Wherever IT is present, there is an SLA. The SLA is regarded as a tool in managing the process of IT infrastructure, where the bottom line is the number of nines. In reality it is a tool designed to facilitate cooperation, but is often misused for the purpose of deciding who is responsible for problems: development or operations.
It can be difficult to negotiate this contract at the time of application development. There is a huge difference between “we need to store audio clips for thousands of customers” and “storage requirements are estimated to grow exponentially from 500 GB to 5 TB in three years.” The problem is not so much technical as it is that expectations (dreams, often) are turned into contract clauses.
You can change contract negotiation into customer collaboration. All you need to do is merge the two responsibilities: building and running the application becomes a shared challenge, and success is the result of a shared effort. Of course, in this particular example it helps to have Amazon S3, but the point is that requirements change, and collaboration with the customer is better suited for handling those changes than complex contract negotiations.
At the end of the project, just two weeks before launch, the CEO is shown a sneak preview of the new audio clip platform. She is very excited, and proud of the team effort. The meeting is positive and she is reassured everything is planned for. Even if the dreams of millions of customers come true, the platform will not succumb to its success because it’s ready to handle a huge number of users.
In the evening, she is telling her boyfriend about her day. She shares her excitement and they both start to anticipate how they would use the new platform themselves.
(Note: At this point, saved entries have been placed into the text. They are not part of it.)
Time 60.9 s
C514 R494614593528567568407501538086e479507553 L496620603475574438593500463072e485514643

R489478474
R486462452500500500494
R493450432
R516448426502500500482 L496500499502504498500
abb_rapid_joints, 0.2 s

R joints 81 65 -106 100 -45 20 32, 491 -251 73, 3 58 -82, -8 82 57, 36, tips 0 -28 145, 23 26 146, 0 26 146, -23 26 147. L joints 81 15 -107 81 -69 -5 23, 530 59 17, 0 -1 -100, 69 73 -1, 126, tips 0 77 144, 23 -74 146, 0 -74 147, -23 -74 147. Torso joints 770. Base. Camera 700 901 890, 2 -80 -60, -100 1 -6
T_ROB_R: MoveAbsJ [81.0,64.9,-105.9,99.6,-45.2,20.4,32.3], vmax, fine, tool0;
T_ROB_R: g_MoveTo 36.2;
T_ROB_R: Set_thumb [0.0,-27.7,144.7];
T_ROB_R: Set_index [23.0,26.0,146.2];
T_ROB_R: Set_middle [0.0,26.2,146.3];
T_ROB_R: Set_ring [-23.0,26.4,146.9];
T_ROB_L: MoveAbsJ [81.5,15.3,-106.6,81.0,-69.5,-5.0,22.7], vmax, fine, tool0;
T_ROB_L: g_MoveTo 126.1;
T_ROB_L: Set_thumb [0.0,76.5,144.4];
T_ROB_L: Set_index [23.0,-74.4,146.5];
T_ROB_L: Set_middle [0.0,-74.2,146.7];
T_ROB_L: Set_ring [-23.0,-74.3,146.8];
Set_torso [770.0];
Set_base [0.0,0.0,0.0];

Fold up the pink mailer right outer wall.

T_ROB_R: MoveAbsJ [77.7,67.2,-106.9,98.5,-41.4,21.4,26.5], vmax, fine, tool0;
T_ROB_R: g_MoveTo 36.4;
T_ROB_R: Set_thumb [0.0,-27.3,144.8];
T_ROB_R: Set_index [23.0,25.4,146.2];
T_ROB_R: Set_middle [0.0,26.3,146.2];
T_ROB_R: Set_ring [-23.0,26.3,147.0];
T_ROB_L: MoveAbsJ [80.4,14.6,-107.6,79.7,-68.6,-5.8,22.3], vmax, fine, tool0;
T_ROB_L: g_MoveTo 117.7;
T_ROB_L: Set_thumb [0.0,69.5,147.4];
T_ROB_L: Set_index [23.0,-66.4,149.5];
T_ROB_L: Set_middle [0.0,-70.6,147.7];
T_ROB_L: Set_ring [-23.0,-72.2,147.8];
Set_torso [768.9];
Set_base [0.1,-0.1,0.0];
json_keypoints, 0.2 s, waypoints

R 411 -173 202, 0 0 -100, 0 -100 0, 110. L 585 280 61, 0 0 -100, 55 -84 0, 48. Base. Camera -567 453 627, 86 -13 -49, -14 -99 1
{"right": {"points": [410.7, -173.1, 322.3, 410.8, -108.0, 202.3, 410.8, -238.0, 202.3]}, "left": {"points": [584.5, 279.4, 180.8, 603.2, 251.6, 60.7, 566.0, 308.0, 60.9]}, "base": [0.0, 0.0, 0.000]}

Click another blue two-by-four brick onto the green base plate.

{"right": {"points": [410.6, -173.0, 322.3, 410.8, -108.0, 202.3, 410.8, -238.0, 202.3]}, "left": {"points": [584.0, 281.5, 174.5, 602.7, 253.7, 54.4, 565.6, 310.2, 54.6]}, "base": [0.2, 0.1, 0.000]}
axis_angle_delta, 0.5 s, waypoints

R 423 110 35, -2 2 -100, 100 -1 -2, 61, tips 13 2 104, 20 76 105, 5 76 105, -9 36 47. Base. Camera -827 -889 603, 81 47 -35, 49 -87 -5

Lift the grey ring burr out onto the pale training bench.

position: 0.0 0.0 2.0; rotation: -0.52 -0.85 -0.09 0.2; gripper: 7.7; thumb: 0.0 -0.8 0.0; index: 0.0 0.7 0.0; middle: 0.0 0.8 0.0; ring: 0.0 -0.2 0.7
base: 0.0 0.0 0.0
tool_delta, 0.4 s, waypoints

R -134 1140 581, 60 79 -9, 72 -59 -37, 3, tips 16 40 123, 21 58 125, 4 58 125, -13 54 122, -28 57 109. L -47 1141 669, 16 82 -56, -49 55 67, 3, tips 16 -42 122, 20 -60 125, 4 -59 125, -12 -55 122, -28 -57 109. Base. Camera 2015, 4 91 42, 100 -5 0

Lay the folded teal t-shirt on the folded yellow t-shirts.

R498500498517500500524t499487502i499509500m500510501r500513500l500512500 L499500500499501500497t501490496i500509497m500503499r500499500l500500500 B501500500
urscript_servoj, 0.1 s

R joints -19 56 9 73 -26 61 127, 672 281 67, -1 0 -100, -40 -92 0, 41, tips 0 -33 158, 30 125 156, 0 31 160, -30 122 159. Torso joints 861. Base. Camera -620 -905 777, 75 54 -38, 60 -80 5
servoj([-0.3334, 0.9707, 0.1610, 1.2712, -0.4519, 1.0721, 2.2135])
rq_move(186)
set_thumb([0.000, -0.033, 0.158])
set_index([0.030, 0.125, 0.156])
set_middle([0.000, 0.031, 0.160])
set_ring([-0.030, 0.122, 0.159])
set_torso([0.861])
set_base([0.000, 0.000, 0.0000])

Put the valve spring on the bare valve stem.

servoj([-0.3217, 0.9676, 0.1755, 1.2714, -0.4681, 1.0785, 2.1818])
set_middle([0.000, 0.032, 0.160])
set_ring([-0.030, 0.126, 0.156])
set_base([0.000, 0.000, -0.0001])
At some point he says, “Wouldn’t it be great to have the same platform for video clips?” Of course, he doesn’t know that this whole project was based on a precondition of audio-only; neither does the CEO.
In the morning, she calls the project manager and explains her idea. She is still full of energy and says enthusiastically, “the functionality is 100% perfect, only we want audio and video.” The project manager knows about the precondition, and he also knows that video files are significantly bigger than audio files. However, the CEO doesn’t want to hear buts and objections about moving away from the plan; she wants this product to change before launch.